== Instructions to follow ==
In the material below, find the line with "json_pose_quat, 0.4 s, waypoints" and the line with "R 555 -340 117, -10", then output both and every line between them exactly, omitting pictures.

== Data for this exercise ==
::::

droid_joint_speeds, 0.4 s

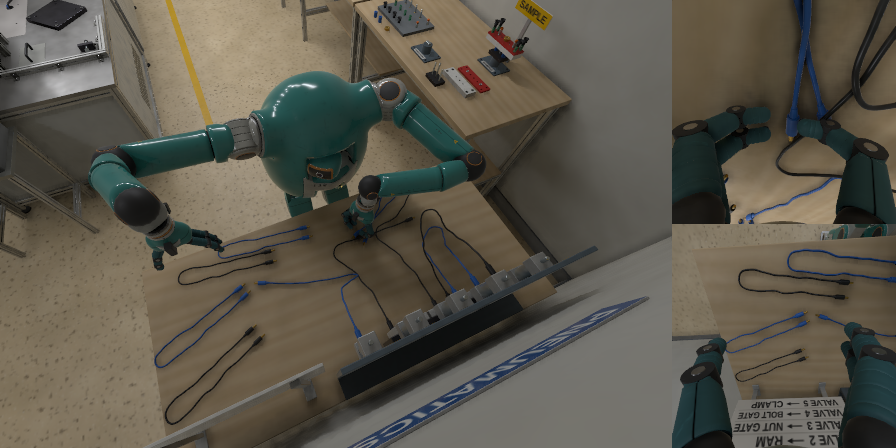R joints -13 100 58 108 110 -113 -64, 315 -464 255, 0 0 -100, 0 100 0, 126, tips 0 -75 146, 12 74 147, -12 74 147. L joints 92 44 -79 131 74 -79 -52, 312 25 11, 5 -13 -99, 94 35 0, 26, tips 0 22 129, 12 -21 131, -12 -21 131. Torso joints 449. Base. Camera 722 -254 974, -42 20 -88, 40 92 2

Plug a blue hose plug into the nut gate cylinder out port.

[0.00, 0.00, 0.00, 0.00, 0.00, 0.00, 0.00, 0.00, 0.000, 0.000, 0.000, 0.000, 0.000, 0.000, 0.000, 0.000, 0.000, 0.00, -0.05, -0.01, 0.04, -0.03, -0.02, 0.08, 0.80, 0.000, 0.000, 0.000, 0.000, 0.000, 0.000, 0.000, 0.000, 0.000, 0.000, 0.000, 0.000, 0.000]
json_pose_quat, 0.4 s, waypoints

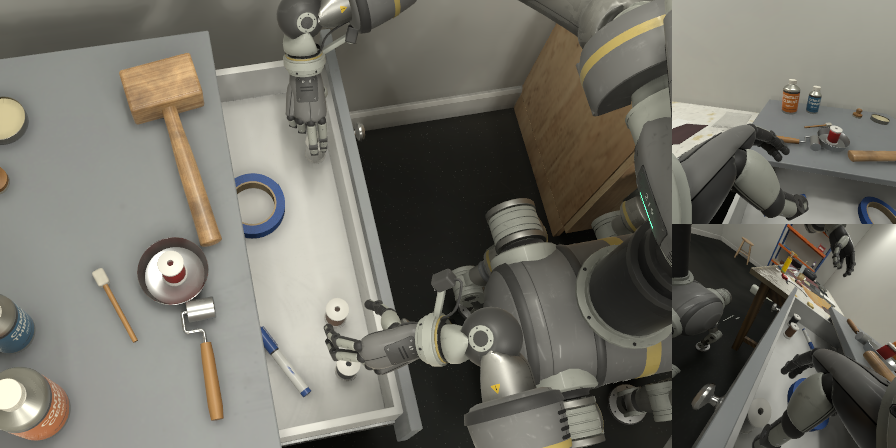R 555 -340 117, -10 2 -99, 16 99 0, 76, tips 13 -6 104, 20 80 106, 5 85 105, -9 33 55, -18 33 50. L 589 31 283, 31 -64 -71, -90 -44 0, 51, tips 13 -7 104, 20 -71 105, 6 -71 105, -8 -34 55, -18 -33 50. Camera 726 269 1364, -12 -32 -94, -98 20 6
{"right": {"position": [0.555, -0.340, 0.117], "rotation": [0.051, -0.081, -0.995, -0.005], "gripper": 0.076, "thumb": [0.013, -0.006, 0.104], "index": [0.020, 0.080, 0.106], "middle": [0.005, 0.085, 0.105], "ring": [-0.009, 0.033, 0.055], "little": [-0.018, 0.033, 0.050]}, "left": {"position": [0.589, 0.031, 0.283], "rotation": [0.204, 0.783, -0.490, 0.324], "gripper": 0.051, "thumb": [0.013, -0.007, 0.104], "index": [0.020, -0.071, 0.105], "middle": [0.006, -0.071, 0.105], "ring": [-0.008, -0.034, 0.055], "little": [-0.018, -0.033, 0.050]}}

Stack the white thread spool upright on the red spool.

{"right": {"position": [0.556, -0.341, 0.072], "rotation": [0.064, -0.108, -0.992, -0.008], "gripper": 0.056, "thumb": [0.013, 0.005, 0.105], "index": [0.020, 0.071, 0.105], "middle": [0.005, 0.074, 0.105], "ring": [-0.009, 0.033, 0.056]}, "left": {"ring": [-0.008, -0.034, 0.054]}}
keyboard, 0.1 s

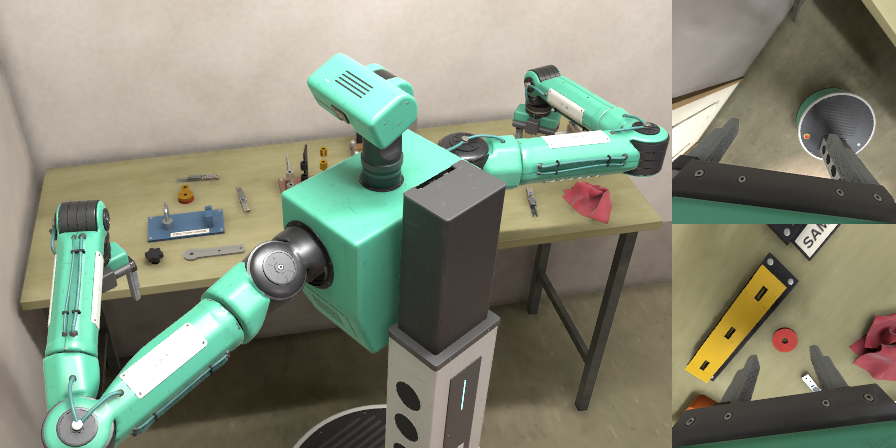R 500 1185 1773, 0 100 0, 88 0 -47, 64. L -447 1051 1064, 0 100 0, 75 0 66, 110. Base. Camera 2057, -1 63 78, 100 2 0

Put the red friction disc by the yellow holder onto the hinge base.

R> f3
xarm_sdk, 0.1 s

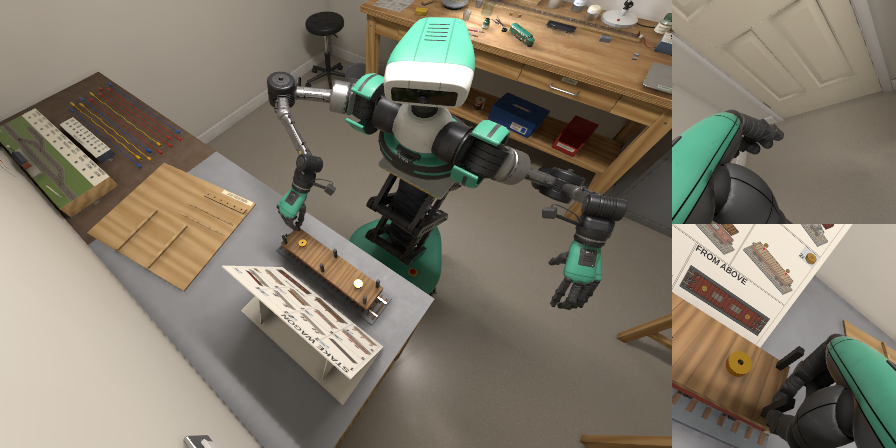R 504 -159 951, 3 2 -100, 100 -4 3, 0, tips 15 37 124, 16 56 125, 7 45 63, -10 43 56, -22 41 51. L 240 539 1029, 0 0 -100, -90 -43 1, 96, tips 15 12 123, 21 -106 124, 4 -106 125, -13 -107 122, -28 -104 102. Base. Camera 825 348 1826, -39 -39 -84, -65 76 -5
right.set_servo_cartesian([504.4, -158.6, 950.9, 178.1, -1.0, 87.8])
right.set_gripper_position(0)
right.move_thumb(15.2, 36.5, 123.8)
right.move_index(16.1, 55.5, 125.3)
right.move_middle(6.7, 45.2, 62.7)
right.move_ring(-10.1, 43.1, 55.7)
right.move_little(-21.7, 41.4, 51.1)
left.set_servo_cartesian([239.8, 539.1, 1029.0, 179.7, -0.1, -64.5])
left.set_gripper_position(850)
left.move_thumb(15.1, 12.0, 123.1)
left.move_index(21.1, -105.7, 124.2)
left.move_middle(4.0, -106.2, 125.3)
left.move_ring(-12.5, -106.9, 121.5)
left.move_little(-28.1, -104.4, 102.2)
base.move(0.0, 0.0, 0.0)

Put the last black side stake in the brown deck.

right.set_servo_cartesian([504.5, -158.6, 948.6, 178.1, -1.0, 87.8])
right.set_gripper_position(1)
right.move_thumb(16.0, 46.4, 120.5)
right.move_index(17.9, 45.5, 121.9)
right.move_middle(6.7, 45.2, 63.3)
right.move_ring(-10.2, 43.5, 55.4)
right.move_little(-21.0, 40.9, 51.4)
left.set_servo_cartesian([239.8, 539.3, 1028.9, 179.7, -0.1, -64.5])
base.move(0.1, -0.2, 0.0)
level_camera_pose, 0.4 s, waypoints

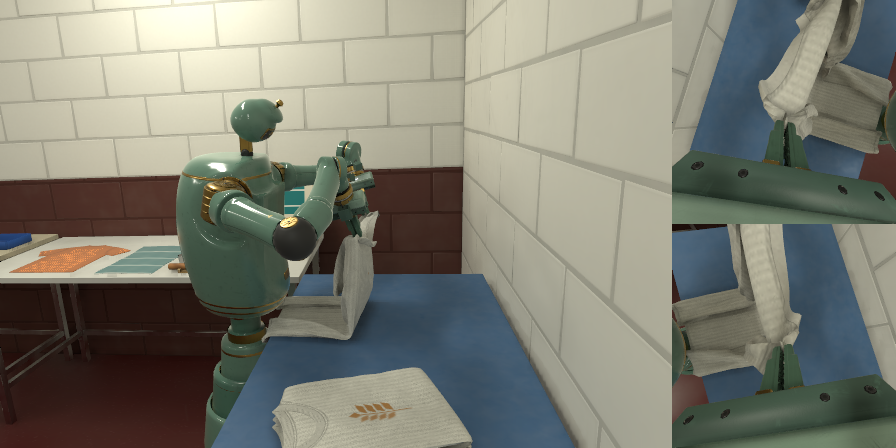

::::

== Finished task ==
json_pose_quat, 0.4 s, waypoints

R 555 -340 117, -10 2 -99, 16 99 0, 76, tips 13 -6 104, 20 80 106, 5 85 105, -9 33 55, -18 33 50. L 589 31 283, 31 -64 -71, -90 -44 0, 51, tips 13 -7 104, 20 -71 105, 6 -71 105, -8 -34 55, -18 -33 50. Camera 726 269 1364, -12 -32 -94, -98 20 6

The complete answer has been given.